The Essence Of Love (3) To Understand... Read Count : 159

Category : Stories

Sub Category : Romance
Learning to accept myself was simply the beginning of my love journey. I've grown and matured alot as a person and I've reached a comfortable space of existing. I've begun to live life for myself and no longer care about the opinions of others and what they think of me. I've learned to do what makes me happy and if it doesn't fit in with conventional life, I'm ok with that. I've learned to distance myself from those people and situations that keep me stuck in a negative space.

I believe those closest to me fall into that category, so I stay away and continue to love them from a distance. They're not intentionally bringing me down, and I don't fault them for their misguided love and advice. It's the result of conditioning, upbringing and external indoctrination which has roots deeply embedded in their thinking and way of living. Like the saying goes: "You can never teach an old dog new tricks."

I know I can't change them but I can change the way I react to them. The easiest thing for me is to keep my distance, visit when necessary and do my best not to let their negativity affect me. It works for me and I've found a way of keeping them in my life and yet, not allowing them to influence me the way they've always had the power to do. Power...Yes I've taken the power away from them and in doing that, they no longer control me the way they used to. 

All this growth and self discovery...And yet, something was missing. I couldn't quite put my finger on it. I was happy, I was living life the way I wanted to, no worries, no stress, no responsibilities, other than the ones I've given myself. But, still something felt off, like I still hadn't found the last piece to my masterpiece of a puzzle. But, it wasn't an obvious missing piece. It was a piece that wasn't easy to notice if you glanced at the entire puzzle. So you lean forward with a magnifying glass and a detectives eye and begin to examine the entire puzzle in absolute detail. 

The puzzle, even with that missing piece, is simply exquisite and you're suddenly filled with pride. You smile inwardly, patting yourself on the back and reflect once again on the journey that brought you to this point. It was long, gruelling and absolutely painful in every sense of the word. But you've been through the worst of it and know that from here on out, you can deal with anything because you're so much stronger, more grounded and confident. 

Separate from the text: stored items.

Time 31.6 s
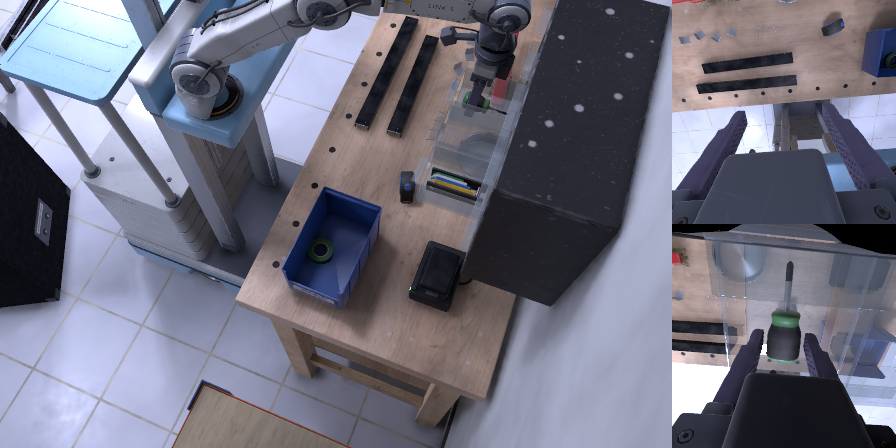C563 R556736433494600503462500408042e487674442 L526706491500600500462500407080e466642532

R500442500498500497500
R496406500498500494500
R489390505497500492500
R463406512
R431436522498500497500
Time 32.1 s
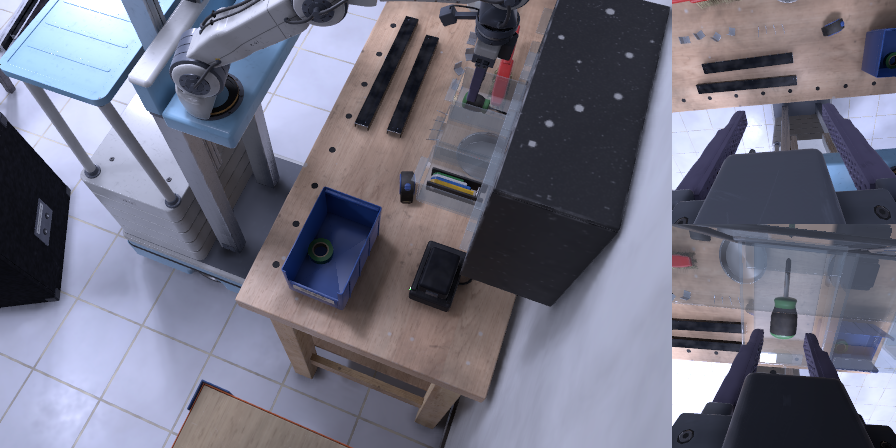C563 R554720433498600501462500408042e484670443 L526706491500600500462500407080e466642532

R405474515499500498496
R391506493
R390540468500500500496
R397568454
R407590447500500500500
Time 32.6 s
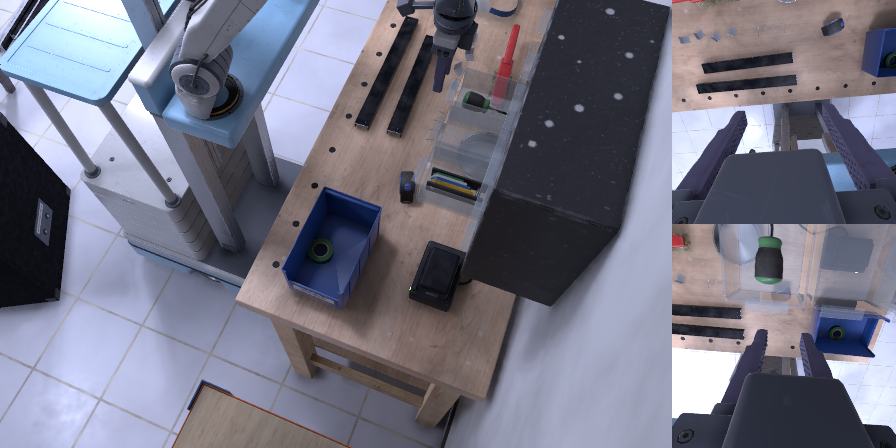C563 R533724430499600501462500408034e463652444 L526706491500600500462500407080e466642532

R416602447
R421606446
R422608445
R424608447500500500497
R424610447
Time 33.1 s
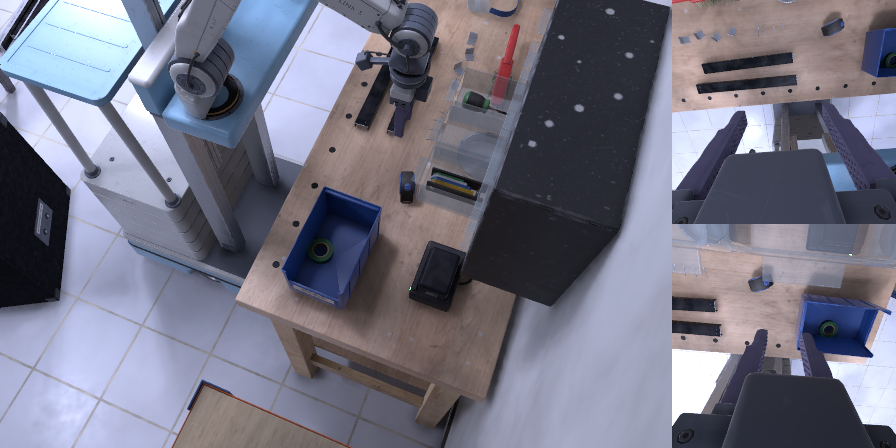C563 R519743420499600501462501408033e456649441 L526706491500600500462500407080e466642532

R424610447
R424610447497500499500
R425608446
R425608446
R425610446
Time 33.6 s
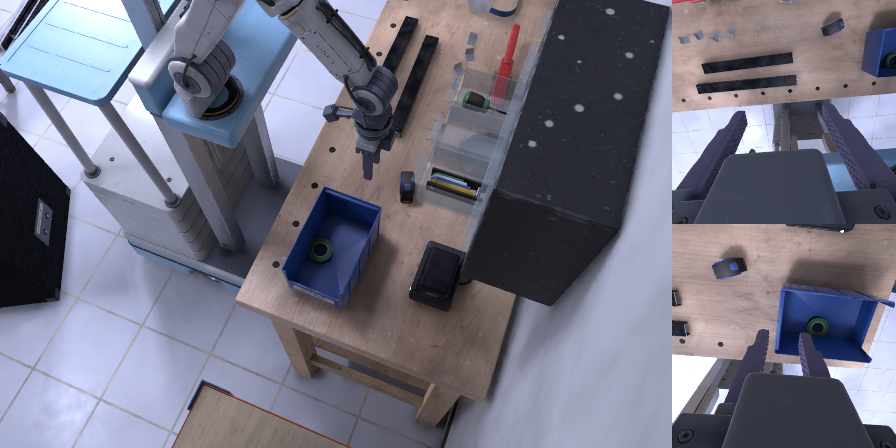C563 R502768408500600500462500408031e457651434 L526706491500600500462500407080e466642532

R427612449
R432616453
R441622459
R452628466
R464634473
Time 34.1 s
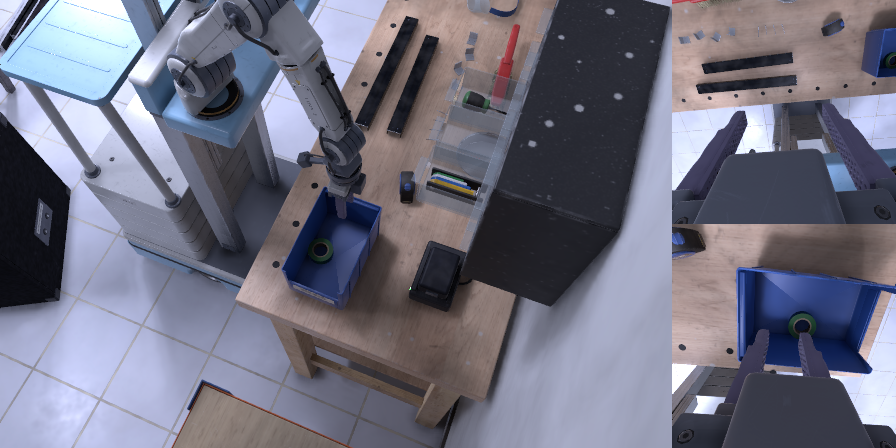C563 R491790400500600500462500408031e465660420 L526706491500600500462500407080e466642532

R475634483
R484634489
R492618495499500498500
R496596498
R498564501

You focus your attention on the puzzle once again and examine it thoroughly. Yet, no matter how closely you look, the missing piece eludes you. The puzzle looks complete and you can't even tell where the missing piece should go. Still your gut is telling you that something is definitely missing. So you listen, because you've learned to trust that inner voice. Finally, you  carefully pack the puzzle away and decide to call it a day.

But, with each passing day, the nagging feeling gets louder, becomes more prominent. It begins to bother you so much that you feel like you're regressing back to the old you! It fills you with fear and panic, and for a small while, everyday suddenly becomes a conscious effort. You constantly will yourself to stop panicking and to quell the fear brewing deep within. What is meant to be will be, and you're the only one who can change the way you feel and the way you react to the world around you. 

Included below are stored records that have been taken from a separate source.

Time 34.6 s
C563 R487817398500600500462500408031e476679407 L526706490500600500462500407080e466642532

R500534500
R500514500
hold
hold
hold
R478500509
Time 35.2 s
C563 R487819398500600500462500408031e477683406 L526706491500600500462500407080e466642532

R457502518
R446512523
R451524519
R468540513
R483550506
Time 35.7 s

Then one day...You meet "HIM!"

It's not clear at first that there's something extremely important about this person. You're not yet that psychic, although sometimes you wish you were. But even though you're not consciously aware of his significance, you still feel a familiarity about his presence to such an extent that you blurt out without realizing it, that you know him! And you don't know how or why, but you just know him.

He laughs and shakes his head, clearly indicating his amusement at your outburst and says with absolute conviction that this is the first time the two of you have ever laid eyes on each other. 

You smile and try to still your inner rantings because he's absolutely right. You search every ounce of your mind for a memory relating to you knowing him, but no matter how hard you try, you come up with nothing! Not even a blurred scene of a forgotten memory. You begin to think you might actually be going crazy, so you forcibly decide to ignore the feeling, and will it to dissipate. 

The two of you get along like a house on fire from the beginning. It's as though you've always been friends. He's comfortable, easy to talk to, great to listen to and he makes you feel a sense of belonging in his presence. It's as though his very presence calms you. You've never felt so comfortable just being you in the presence of someone else.

As you get to know each other better, you realize how similar the two of you are. His life experiences resonates with yours. You find yourself nodding to his stories or vigorously shaking your head in disbelief. You relate to almost everything that he shares with you and it's a little unnerving. 

I've come across many people in my life who've shared similar experiences to mine, but never, have I come across someone who's experiences of life has shaped their thinking, understanding and reactions almost exactly like me. I realized the experiences in itself may have been different. But, the way we both reacted to them, the way we grew from them, the way it shaped our thinking and attitudes to the external world was identical. Listening to him share his experiences was like listening to myself. I suddenly felt closer to him than I've ever felt to another human being. I started to feel as if my experiences and life lessons were meant for him. I'd had to go through them because I have to had needed to understand him. 

Our friendship steadily developed over time and became something completely genuine and inspiring. We'd sit and talk for hours about anything and everything and it'd seem like only a fraction of the time had passed. This happened every time we were together and the bond between us grew with each meeting. Each of these meetings were special, meaningful, inspiring, insightful, and completely fulfilling. 

And then suddenly, without warning, our blossoming friendship came to a grounding halt. He disappeared from my life as quickly as he'd emerged. Until that moment, I hadn't realised the significance of him in my life. When he disappeared, I felt strangely sad, a little empty and somewhat lost. He'd become a sort of mirror for me. Having him as a friend allowed me to do so much of self reflection and looking into his eyes felt the same way as looking at myself in the mirror. I hadn't even realised the amount of healing that'd been taking place since he came into my life. He'd become a treatment for my illness. Being around him had definitely healed me in so many ways. His experiences and the way he dealt with life allowed me to understand myself better and it helped me identify and understand the unhealthy vices I'd become so accustomed to hiding.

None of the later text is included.